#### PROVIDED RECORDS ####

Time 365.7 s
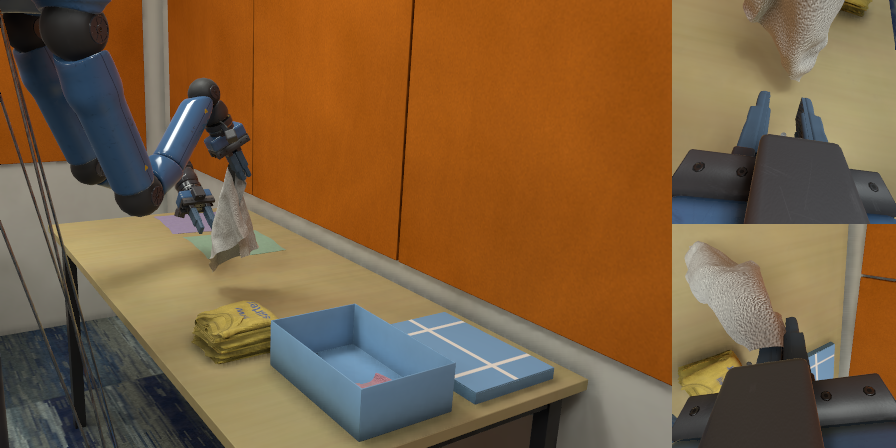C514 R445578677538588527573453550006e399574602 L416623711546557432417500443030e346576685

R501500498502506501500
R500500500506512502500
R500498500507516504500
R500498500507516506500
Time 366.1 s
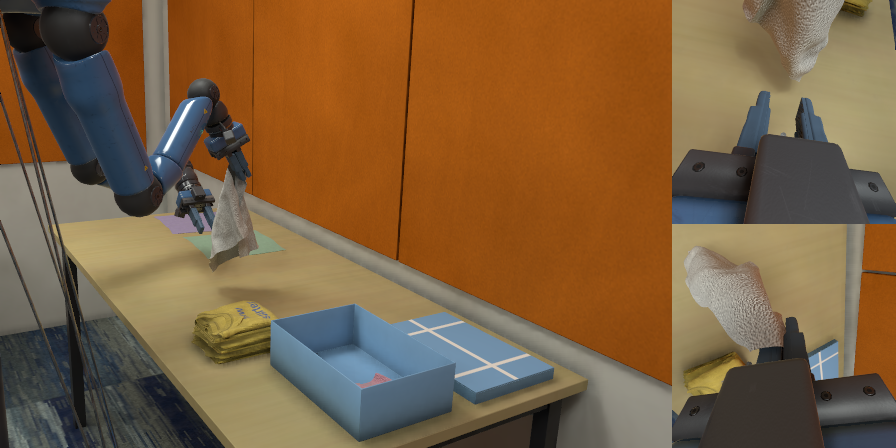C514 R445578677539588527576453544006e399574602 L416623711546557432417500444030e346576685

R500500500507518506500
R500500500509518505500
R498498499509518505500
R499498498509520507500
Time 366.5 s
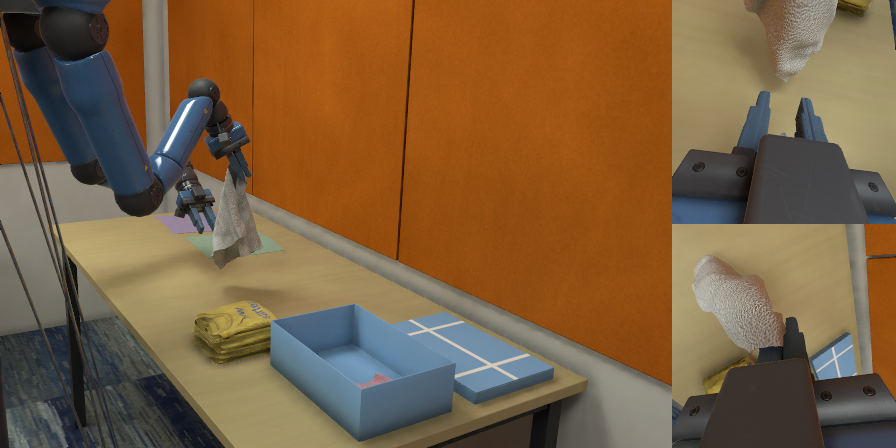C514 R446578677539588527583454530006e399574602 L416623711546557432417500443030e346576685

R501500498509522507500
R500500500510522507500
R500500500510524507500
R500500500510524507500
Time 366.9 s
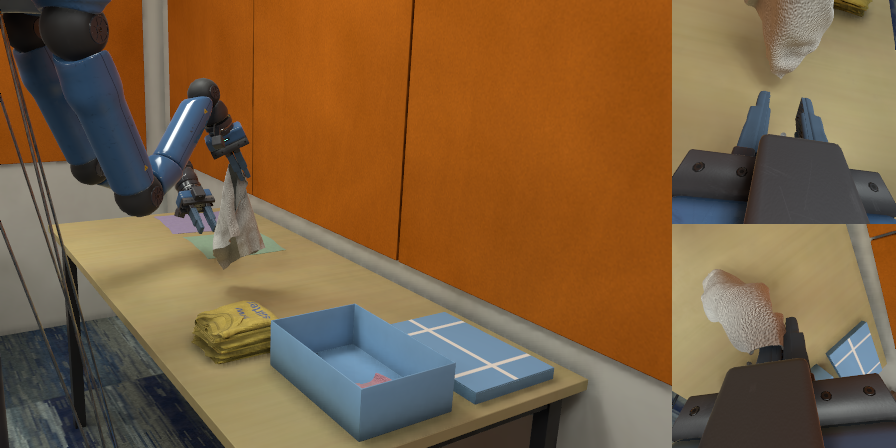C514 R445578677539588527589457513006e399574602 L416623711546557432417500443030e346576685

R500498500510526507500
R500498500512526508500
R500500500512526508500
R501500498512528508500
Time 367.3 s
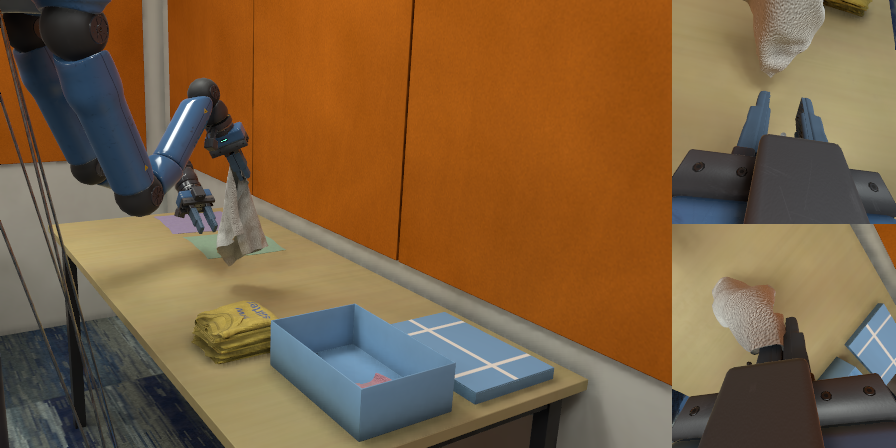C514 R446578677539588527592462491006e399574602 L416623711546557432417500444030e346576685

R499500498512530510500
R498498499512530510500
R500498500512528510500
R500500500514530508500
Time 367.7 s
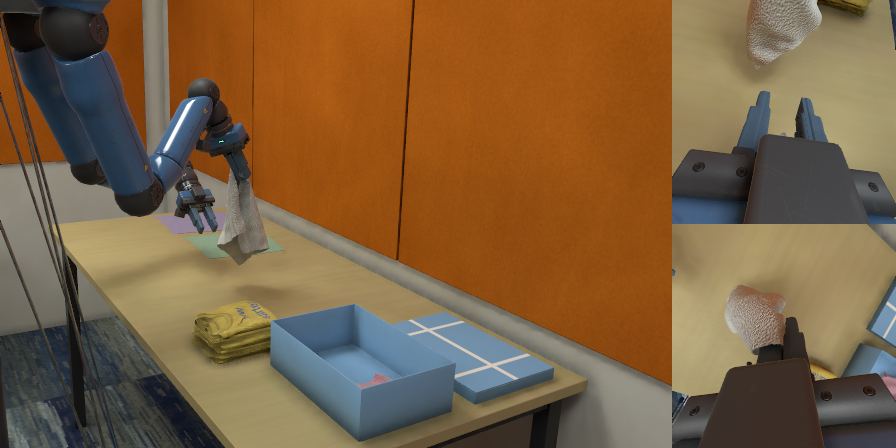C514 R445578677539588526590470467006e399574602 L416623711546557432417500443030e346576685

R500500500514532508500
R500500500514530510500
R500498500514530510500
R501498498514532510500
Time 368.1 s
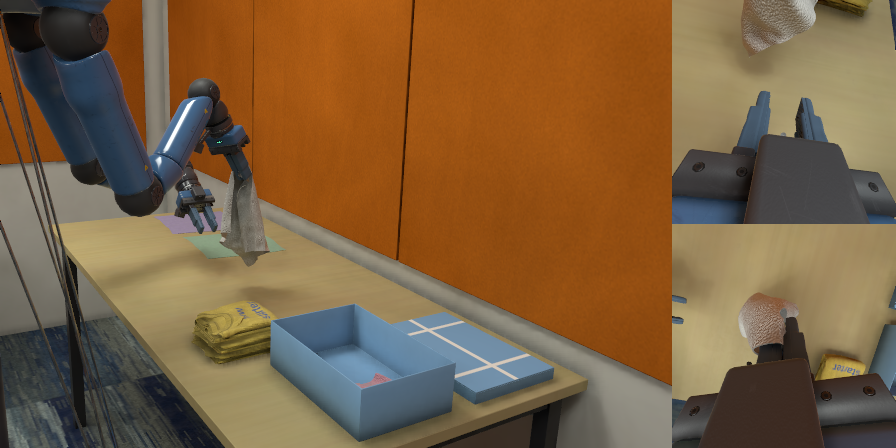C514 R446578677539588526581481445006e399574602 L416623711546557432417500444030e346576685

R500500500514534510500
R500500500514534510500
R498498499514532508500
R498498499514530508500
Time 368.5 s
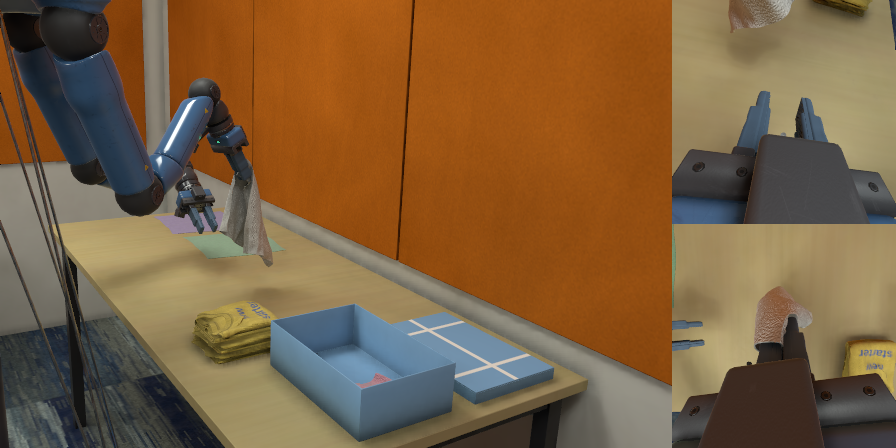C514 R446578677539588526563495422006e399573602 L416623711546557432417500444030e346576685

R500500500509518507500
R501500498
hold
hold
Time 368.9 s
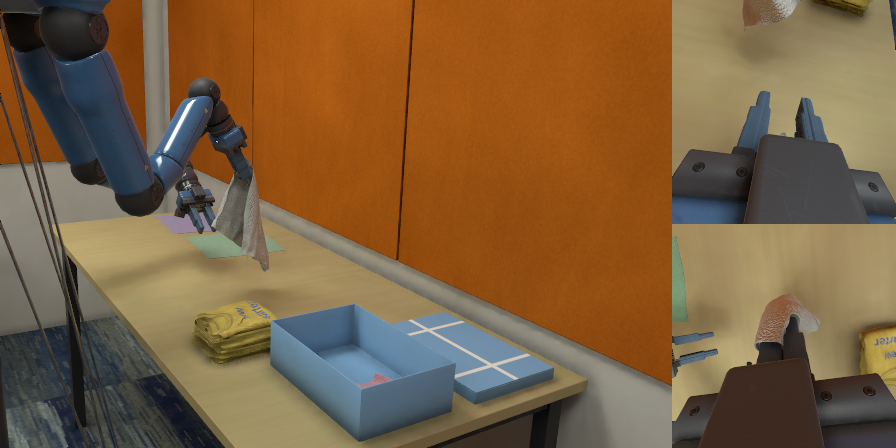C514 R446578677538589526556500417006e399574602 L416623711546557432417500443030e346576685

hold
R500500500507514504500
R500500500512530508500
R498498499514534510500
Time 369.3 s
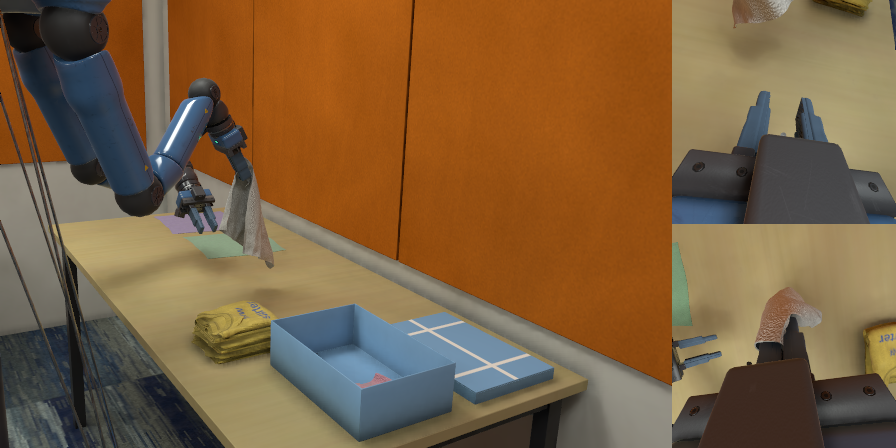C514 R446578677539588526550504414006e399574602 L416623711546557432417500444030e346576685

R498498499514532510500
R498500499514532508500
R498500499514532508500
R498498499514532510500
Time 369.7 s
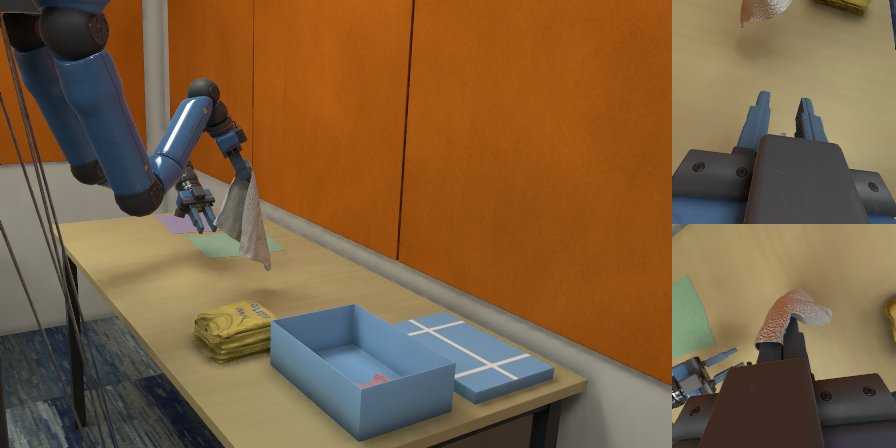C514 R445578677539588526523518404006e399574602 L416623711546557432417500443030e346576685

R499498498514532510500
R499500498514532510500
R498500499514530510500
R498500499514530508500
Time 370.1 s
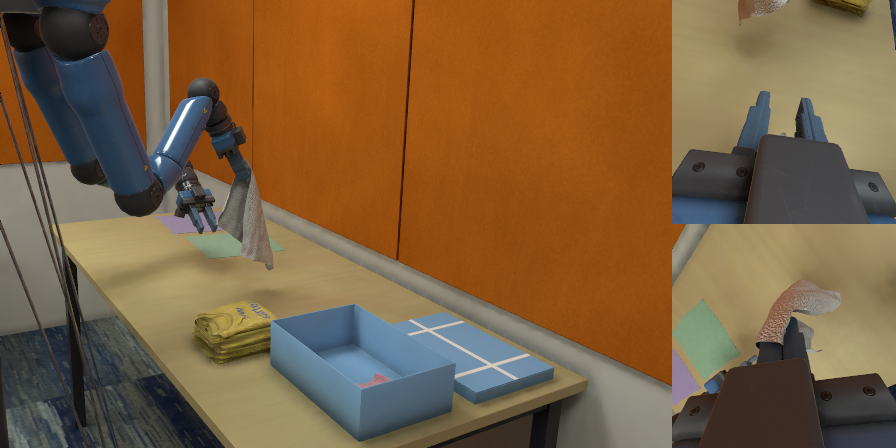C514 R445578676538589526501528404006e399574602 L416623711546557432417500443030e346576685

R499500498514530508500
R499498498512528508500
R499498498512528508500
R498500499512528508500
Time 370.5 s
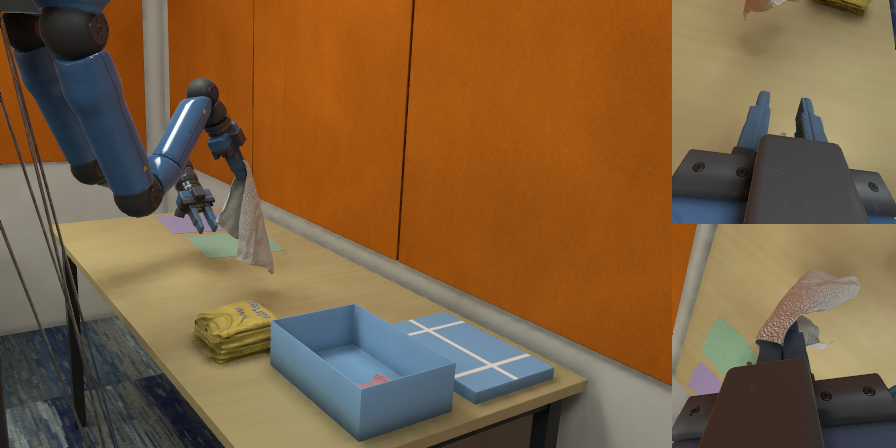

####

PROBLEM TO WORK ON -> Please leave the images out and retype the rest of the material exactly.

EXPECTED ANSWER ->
Time 365.7 s
C514 R445578677538588527573453550006e399574602 L416623711546557432417500443030e346576685

R501500498502506501500
R500500500506512502500
R500498500507516504500
R500498500507516506500
Time 366.1 s
C514 R445578677539588527576453544006e399574602 L416623711546557432417500444030e346576685

R500500500507518506500
R500500500509518505500
R498498499509518505500
R499498498509520507500
Time 366.5 s
C514 R446578677539588527583454530006e399574602 L416623711546557432417500443030e346576685

R501500498509522507500
R500500500510522507500
R500500500510524507500
R500500500510524507500
Time 366.9 s
C514 R445578677539588527589457513006e399574602 L416623711546557432417500443030e346576685

R500498500510526507500
R500498500512526508500
R500500500512526508500
R501500498512528508500
Time 367.3 s
C514 R446578677539588527592462491006e399574602 L416623711546557432417500444030e346576685

R499500498512530510500
R498498499512530510500
R500498500512528510500
R500500500514530508500
Time 367.7 s
C514 R445578677539588526590470467006e399574602 L416623711546557432417500443030e346576685

R500500500514532508500
R500500500514530510500
R500498500514530510500
R501498498514532510500
Time 368.1 s
C514 R446578677539588526581481445006e399574602 L416623711546557432417500444030e346576685

R500500500514534510500
R500500500514534510500
R498498499514532508500
R498498499514530508500
Time 368.5 s
C514 R446578677539588526563495422006e399573602 L416623711546557432417500444030e346576685

R500500500509518507500
R501500498
hold
hold
Time 368.9 s
C514 R446578677538589526556500417006e399574602 L416623711546557432417500443030e346576685

hold
R500500500507514504500
R500500500512530508500
R498498499514534510500
Time 369.3 s
C514 R446578677539588526550504414006e399574602 L416623711546557432417500444030e346576685

R498498499514532510500
R498500499514532508500
R498500499514532508500
R498498499514532510500
Time 369.7 s
C514 R445578677539588526523518404006e399574602 L416623711546557432417500443030e346576685

R499498498514532510500
R499500498514532510500
R498500499514530510500
R498500499514530508500
Time 370.1 s
C514 R445578676538589526501528404006e399574602 L416623711546557432417500443030e346576685

R499500498514530508500
R499498498512528508500
R499498498512528508500
R498500499512528508500
Time 370.5 s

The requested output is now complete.